The Grande Degustazione 2008 Wine Tasting Event

Encompassing over 200 wines from 60 producers, the Italia Wine Imports portfolio brings to California a consistently strong and representative sample of some of Italy's best. I took the opportunity to experience these wines yesterday, as they were showcased at the Grande Degustazione wine tasting event in the old Firehouse of San Francisco's Fort Mason. Perfectly proportioned to accommodate the rather intimate tasting, the naturally lit venue drew wine buyers from all over the Bay Area during a bright and breezy Monday afternoon, not only to taste the portfolio's boutique offerings but also to engage with many of the winemakers themselves. And for me, this was — as during any tasting — where the real reward lay; it gave me an opportunity to ask pointed questions on vineyard characteristics and cellar decisions, and gave me glimpse into how small producers throughout Italy make their wines.

But prior to walking into the event, I ensured that I was adequately armed with a good bit of relevant history floating in the forefront of my mind. I've found that it's always a good idea to put wines into context, in terms of both their specific culture of origin and the broader world market. In this case, perhaps most apropos is that the Italian wine industry has been, and continues to be, in flux. And while the same could be said, really, of any old world wine-producing region, for Italy the change has manifested most prominently as a tug of war between tradition and modernity. Beginning in the 1980s and becoming more popular in the '90s, there had been increasing pressure from within to heighten the quality of Italy's wines — and that meant widespread implementation of more efficient and site-sensitive viticultural methodology, as well as stringent hygienic practices and advanced winemaking technology. But in many areas whose wine laws allowed for it, the push to modernize also meant embracing and incorporating international grape varietals (e.g. Cabernet Sauvignon, Chardonnay, Merlot, and Syrah) either as blends with Italian ones or as varietal wines in their own rite. Many believed this was wave of the future and the only way for Italian wines — especially those from less prominent regions — to earn a leading role on the world stage. But very recently, the tide has begun to shift back again. Although producers continue to tighten the integrity and enhance the quality of wines across all regions in Italy, the indiscriminate use of non-indigenous varietals has come under scrutiny. Armed with the advances in theory and practice collectively learned over the last two decades, there is now a greater push to lessen the dependence on outside varietals and on a more international wine style, and instead engage with greater pride and fidelity the use of native ones truer to the set of wine attributes that's quintessentially Italian.

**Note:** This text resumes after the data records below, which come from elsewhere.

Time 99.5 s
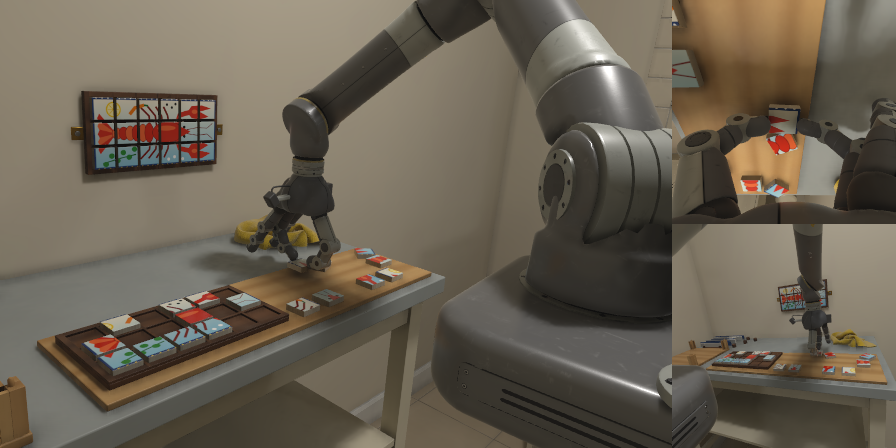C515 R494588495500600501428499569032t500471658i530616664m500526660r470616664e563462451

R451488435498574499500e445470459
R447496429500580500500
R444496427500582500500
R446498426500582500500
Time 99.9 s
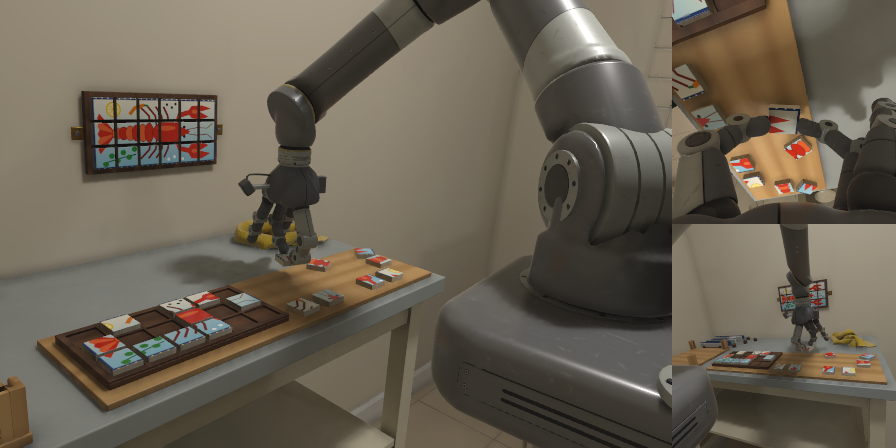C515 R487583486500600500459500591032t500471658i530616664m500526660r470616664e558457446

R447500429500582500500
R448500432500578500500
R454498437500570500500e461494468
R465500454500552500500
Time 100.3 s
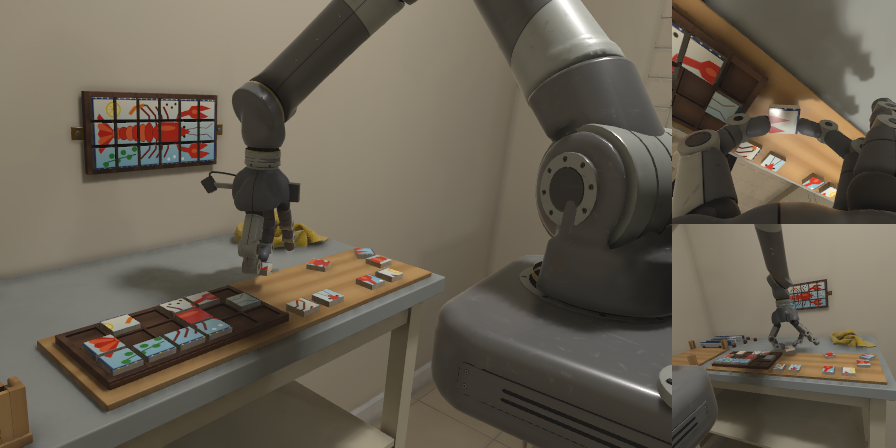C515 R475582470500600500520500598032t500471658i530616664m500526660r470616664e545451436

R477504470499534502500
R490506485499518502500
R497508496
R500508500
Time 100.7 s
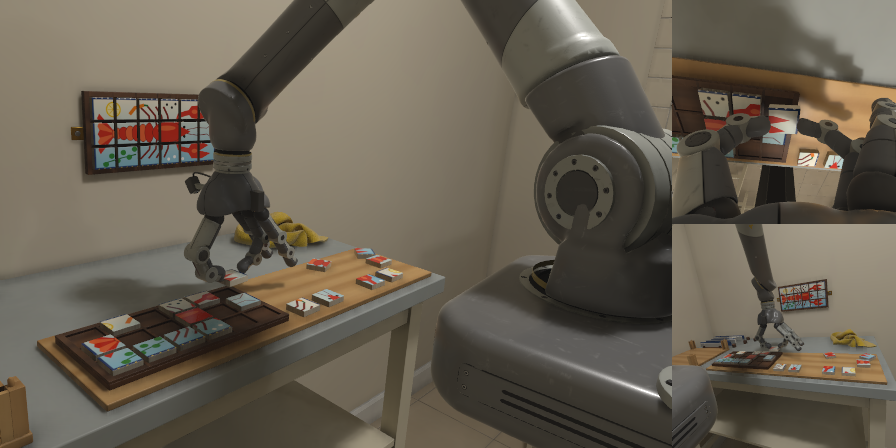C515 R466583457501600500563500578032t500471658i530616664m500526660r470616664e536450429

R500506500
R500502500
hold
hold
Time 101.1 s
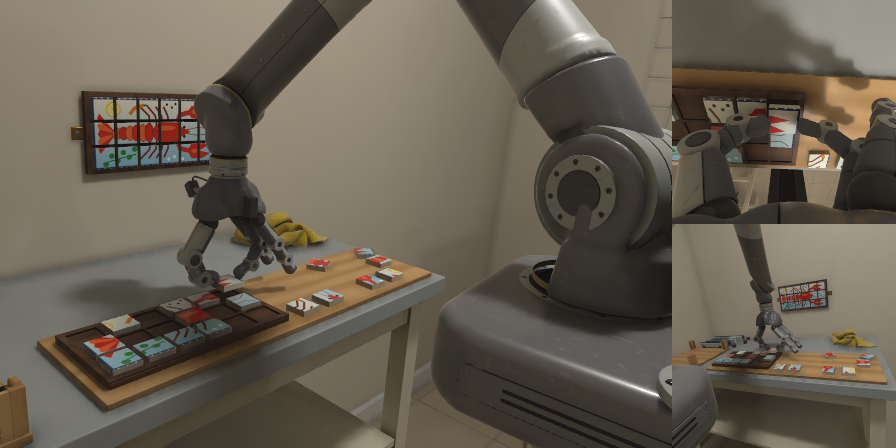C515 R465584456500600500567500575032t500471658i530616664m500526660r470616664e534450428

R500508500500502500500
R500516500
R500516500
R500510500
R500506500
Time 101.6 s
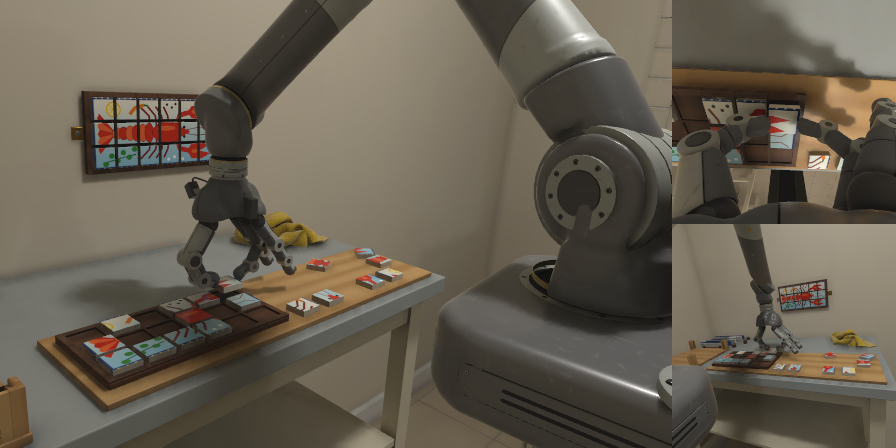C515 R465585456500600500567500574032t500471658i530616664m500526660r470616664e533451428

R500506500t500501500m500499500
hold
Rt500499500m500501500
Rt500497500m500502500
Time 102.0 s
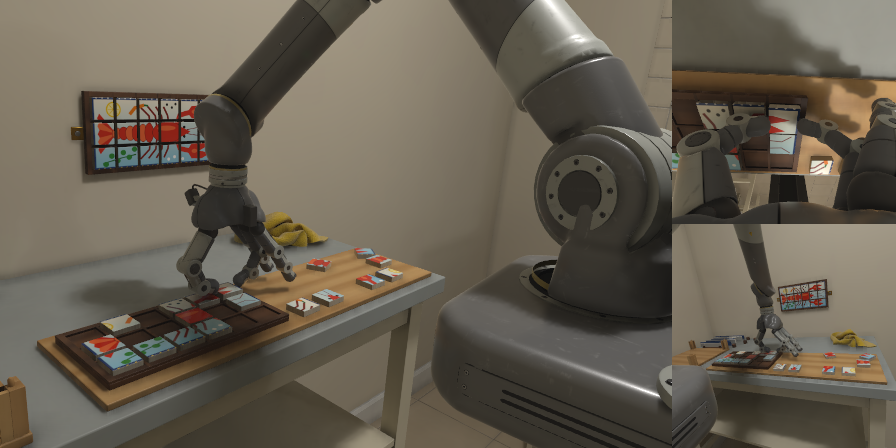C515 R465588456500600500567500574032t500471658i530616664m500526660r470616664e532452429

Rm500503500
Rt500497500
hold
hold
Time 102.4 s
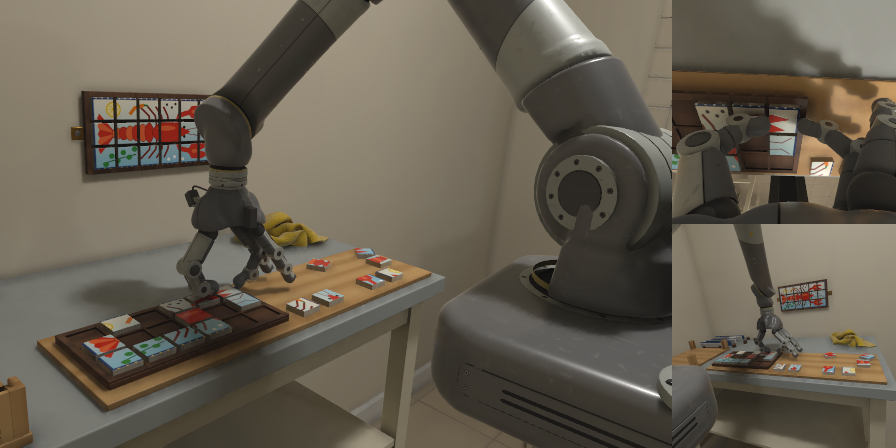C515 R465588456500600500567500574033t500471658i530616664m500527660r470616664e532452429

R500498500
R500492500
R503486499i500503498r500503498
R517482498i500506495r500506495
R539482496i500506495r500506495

I saw evidence of both traditional and modern winemaking choices, as well as indigenous and international varietals, among the wines poured at Grande Degustazione. But what struck me was how well integrated these different techniques and styles played out in those wines. It was clear that, overwhelmingly, this collection of producers — from a new generation — was managing to strike a beautiful balance by keeping one eye fixated on the past and the other gazing well into the future. And how wonderful it was to experience the fruits of their labor, wines with a wide range of price points and styles, and — true to the importer's promise — from every major wine producing region in Italy: Piemonte, Tuscany, Veneto, Friuli, Alto Adige, Marche, Umbria, Puglia, Abruzzo, Sardegna and Sicily. The common thread that tied it all together so well was the consistently high quality of the offerings, a function of the cohesive taste and vision of Italia Wine Imports' owner Adriano Maniaci and his associates.